2016-02-04 Thread Rafael J. Wysocki
On Thursday, February 04, 2016 10:19:59 AM Viresh Kumar wrote:
> On 03-02-16, 02:16, Rafael J. Wysocki wrote:
> > Index: linux-pm/drivers/cpufreq/cpufreq_governor.c
> > -void gov_add_timers(struct cpufreq_policy *policy, unsigned int delay)
> > +void gov_set_update_util(struct cpu_common_dbs_info *shared,
> > +unsigned int delay_us)
> >  {
> > +   struct cpufreq_policy *policy = shared->policy;
> > struct dbs_data *dbs_data = policy->governor_data;
> > -   struct cpu_dbs_info *cdbs;
> > int cpu;
> >  
> > +   shared->sample_delay_ns = delay_us * NSEC_PER_USEC;
> > +   shared->time_stamp = ktime_get();
> > +
> > for_each_cpu(cpu, policy->cpus) {
> > -   cdbs = dbs_data->cdata->get_cpu_cdbs(cpu);
> > -   cdbs->timer.expires = jiffies + delay;
> > -   add_timer_on(&cdbs->timer, cpu);
> > +   struct cpu_dbs_info *cdbs = dbs_data->cdata->get_cpu_cdbs(cpu);
> > +
> > +   cdbs->last_sample_time = 0;
> > +   cpufreq_set_update_util_data(cpu, &cdbs->update_util);
> 
> Why no synchronize_rcu() here?

Because it is not needed.  This always changes a NULL pointer into a non-NULL.
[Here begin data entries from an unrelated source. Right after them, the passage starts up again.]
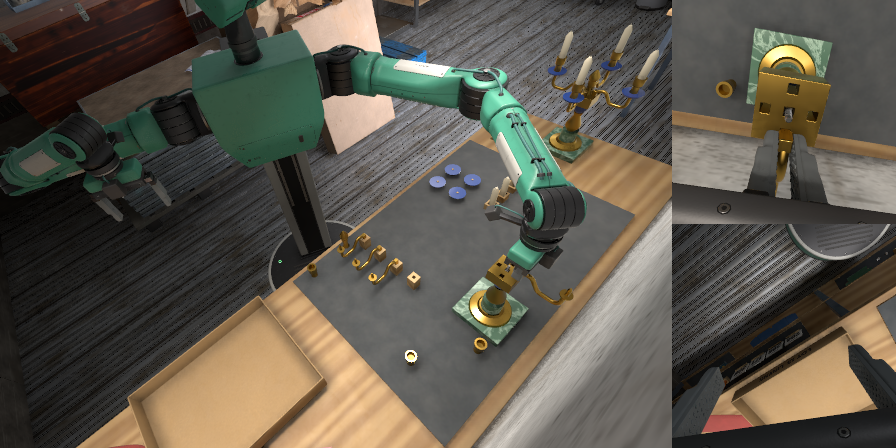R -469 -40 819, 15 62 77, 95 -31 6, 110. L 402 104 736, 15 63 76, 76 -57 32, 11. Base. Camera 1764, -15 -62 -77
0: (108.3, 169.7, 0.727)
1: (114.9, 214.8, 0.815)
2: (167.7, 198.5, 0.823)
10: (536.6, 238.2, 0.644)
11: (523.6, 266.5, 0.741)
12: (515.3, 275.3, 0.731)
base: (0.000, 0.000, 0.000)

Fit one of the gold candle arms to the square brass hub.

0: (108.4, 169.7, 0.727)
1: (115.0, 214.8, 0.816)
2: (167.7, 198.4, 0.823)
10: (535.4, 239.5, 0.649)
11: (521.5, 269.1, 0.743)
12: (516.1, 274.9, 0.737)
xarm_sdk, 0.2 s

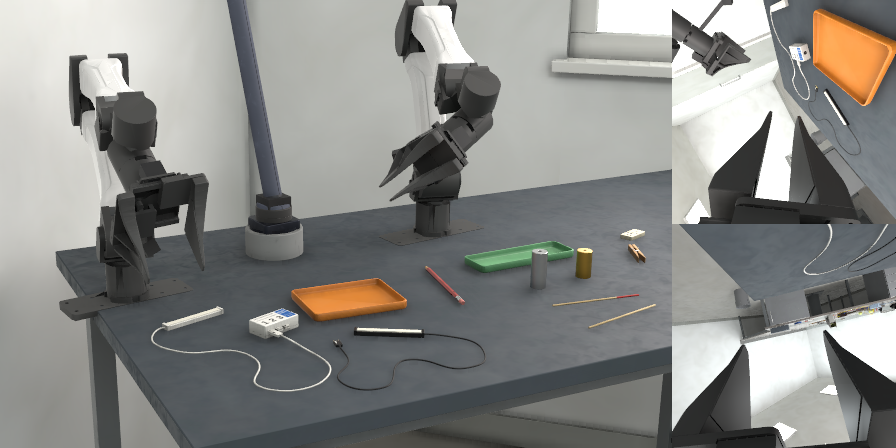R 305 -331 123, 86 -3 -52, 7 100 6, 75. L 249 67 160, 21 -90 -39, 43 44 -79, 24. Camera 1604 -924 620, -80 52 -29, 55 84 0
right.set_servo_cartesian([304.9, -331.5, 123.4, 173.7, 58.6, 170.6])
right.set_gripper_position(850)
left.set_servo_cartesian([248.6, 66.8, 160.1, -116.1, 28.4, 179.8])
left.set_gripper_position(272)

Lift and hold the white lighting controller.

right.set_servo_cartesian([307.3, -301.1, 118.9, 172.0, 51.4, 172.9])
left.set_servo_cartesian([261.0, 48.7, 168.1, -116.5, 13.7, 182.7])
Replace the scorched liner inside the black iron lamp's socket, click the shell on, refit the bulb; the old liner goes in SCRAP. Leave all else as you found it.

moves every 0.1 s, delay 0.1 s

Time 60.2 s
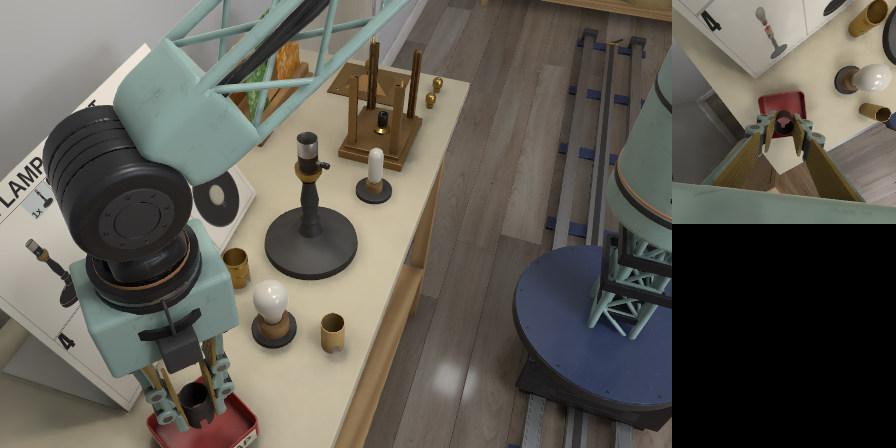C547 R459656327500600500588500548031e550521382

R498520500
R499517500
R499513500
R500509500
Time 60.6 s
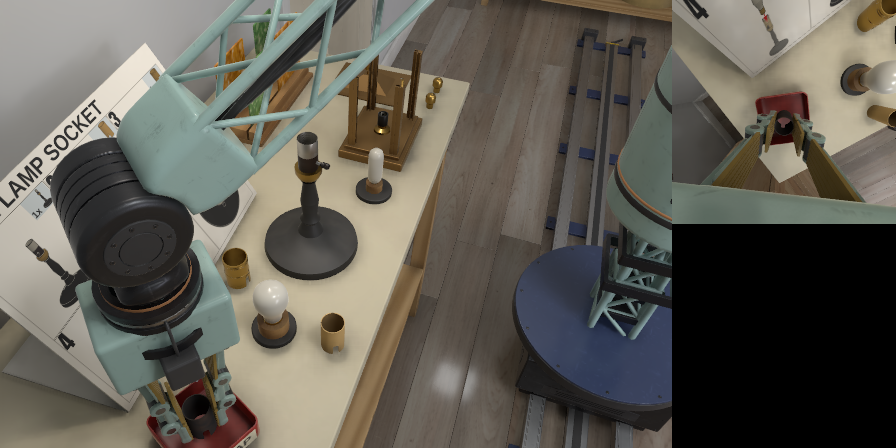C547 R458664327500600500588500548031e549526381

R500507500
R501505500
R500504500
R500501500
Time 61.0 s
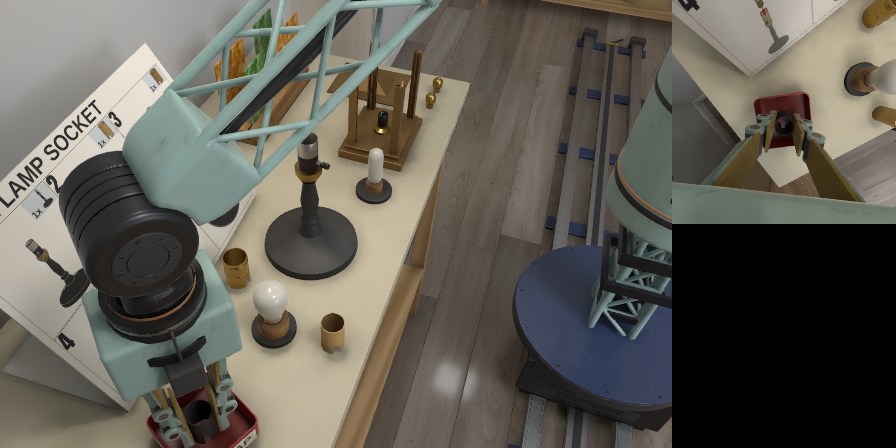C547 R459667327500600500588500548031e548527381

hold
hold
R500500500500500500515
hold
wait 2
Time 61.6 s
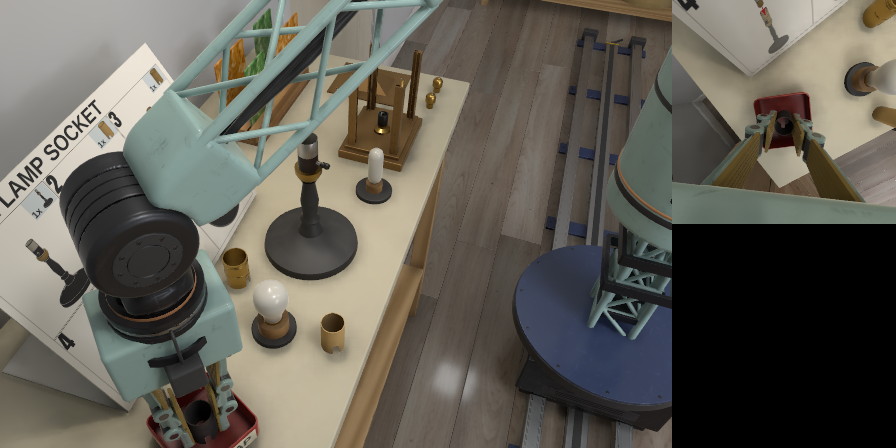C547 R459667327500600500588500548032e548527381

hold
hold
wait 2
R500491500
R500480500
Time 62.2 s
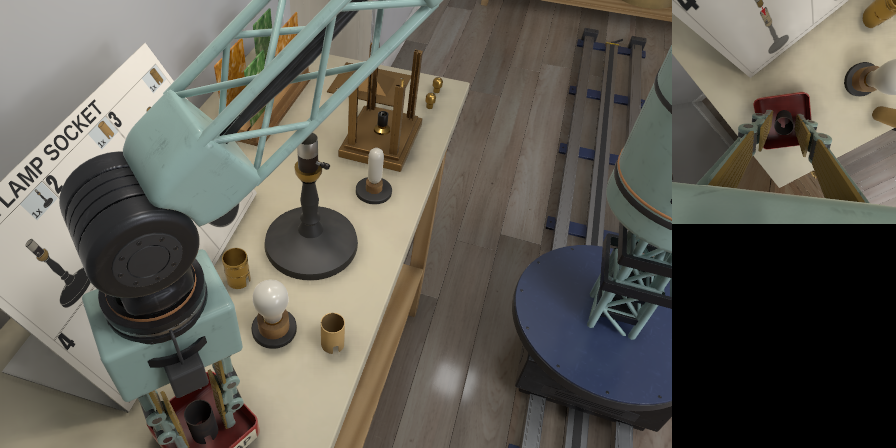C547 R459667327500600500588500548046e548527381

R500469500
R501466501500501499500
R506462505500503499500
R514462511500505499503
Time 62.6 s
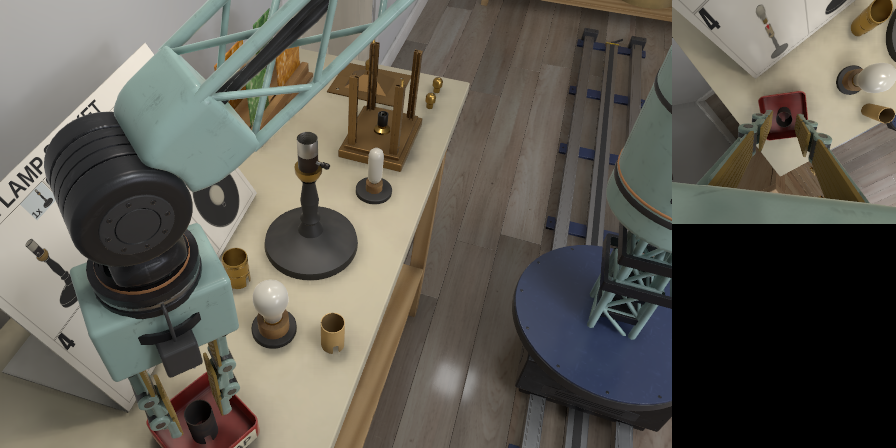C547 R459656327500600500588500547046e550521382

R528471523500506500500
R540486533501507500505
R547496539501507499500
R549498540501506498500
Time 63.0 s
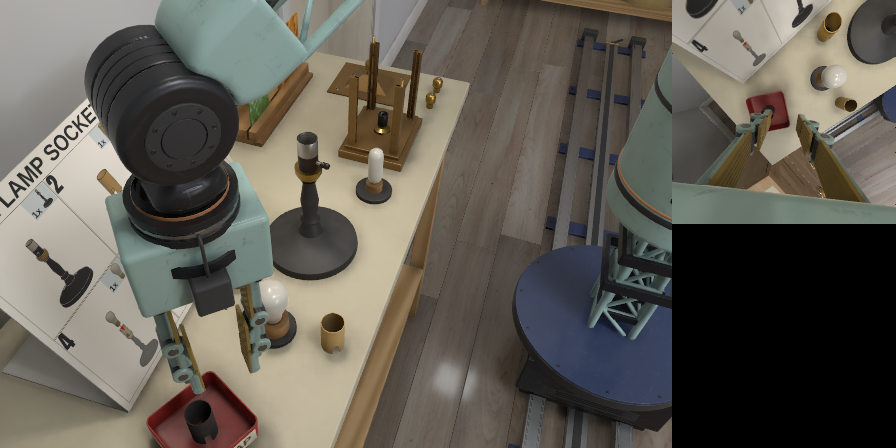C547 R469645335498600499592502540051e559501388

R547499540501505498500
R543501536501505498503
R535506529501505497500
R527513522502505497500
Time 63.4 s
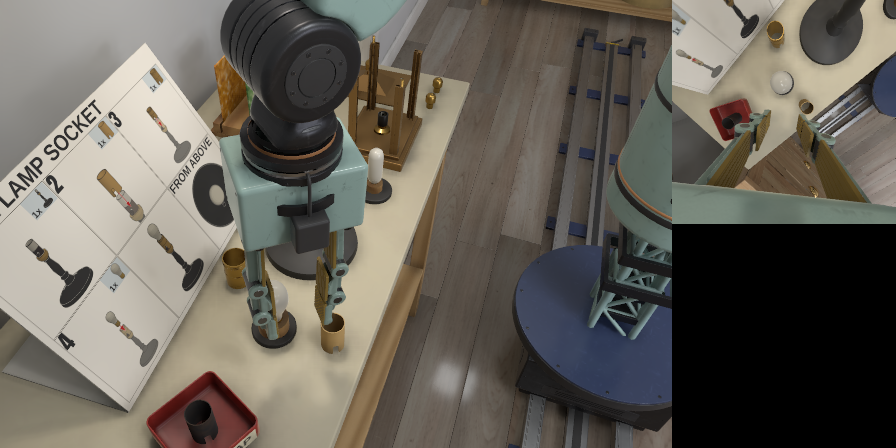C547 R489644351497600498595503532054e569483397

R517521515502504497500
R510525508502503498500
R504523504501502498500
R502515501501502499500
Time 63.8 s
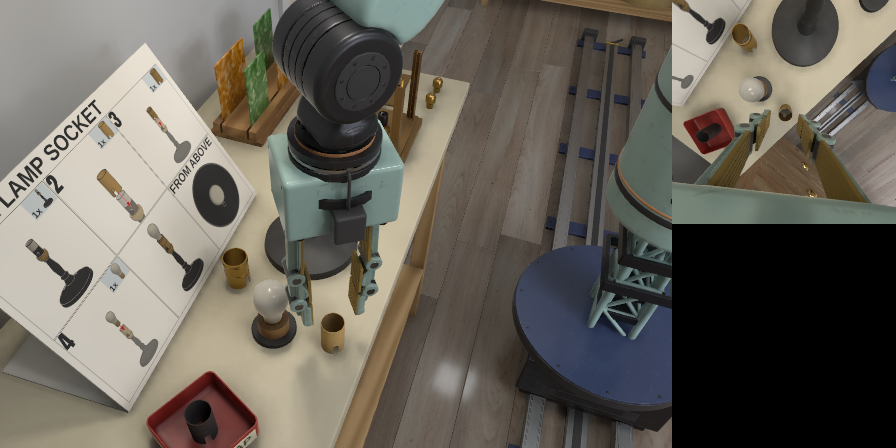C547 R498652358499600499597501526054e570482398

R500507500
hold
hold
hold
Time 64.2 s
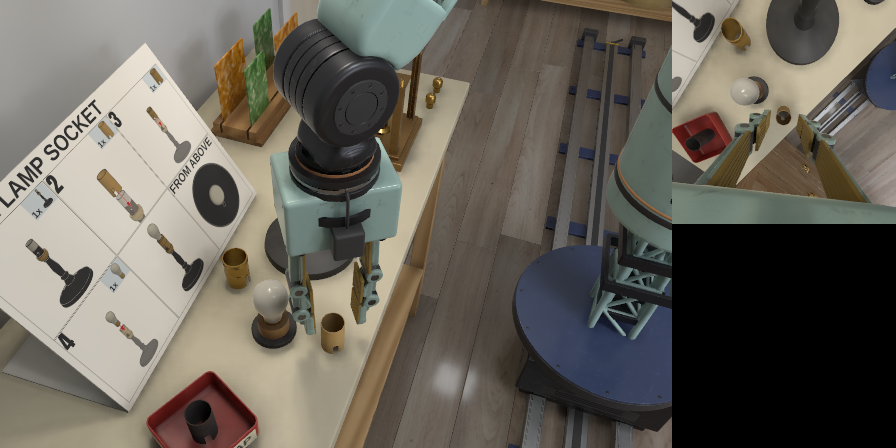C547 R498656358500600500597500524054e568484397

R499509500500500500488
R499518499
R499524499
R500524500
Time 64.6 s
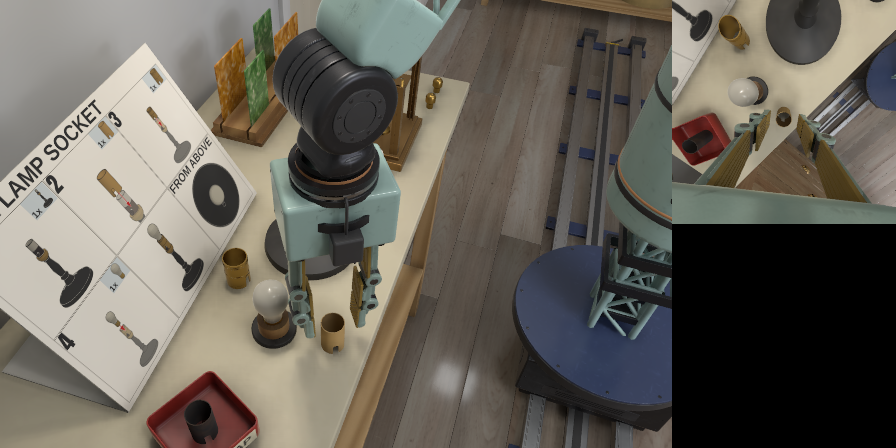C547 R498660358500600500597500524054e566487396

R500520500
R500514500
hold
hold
> This can be called from ondemand governor on sampling-rate updates ..

But that calls gov_cancel_work() before, right?

> 
> > }
> >  }
> > -EXPORT_SYMBOL_GPL(gov_add_timers);
> > +EXPORT_SYMBOL_GPL(gov_set_update_util);
> >  
> > -static inline void gov_cancel_timers(struct cpufreq_policy *policy)
> > +static inline void gov_clear_update_util(struct cpufreq_policy *policy)
> >  {
> > -   struct dbs_data *dbs_data = policy->governor_data;
> > -   struct cpu_dbs_info *cdbs;
> > int i;
> >  
> > -   for_each_cpu(i, policy->cpus) {
> > -   cdbs = dbs_data->cdata->get_cpu_cdbs(i);
> > -   del_timer_sync(&cdbs->timer);
> > -   }
> > +   for_each_cpu(i, policy->cpus)
> > +   cpufreq_set_update_util_data(i, NULL);
> > +
> > +   synchronize_rcu();
> >  }
> >  
> >  void gov_cancel_work(struct cpu_common_dbs_info *shared)
> >  {
> > -   /* Tell dbs_timer_handler() to skip queuing up work items. */
> > +   /* Tell dbs_update_util_handler() to skip queuing up work items. */
> > atomic_inc(&shared->skip_work);
> > /*
> > -* If dbs_timer_handler() is already running, it may not notice the
> > -* incremented skip_work, so wait for it to complete to prevent its work
> > -* item from being queued up after the cancel_work_sync() below.
> > -*/
> > -   gov_cancel_timers(shared->policy);
> > -   /*
> > -* In case dbs_timer_handler() managed to run and spawn a work item
> > -* before the timers have been canceled, wait for that work item to
> > -* complete and then cancel all of the timers set up by it.  If
> > -* dbs_timer_handler() runs again at that point, it will see the
> > -* positive value of skip_work and won't spawn any more work items.
> > +* If dbs_update_util_handler() is already running, it may not notice
> > +* the incremented skip_work, so wait for it to complete to prevent its
> > +* work item from being queued up after the cancel_work_sync() below.
> >  */
> > +   gov_clear_update_util(shared->policy);
> > cancel_work_sync(&shared->work);
> 
> How are we sure that the irq-work can't be pending at this point of
> time, which will queue the above works again ?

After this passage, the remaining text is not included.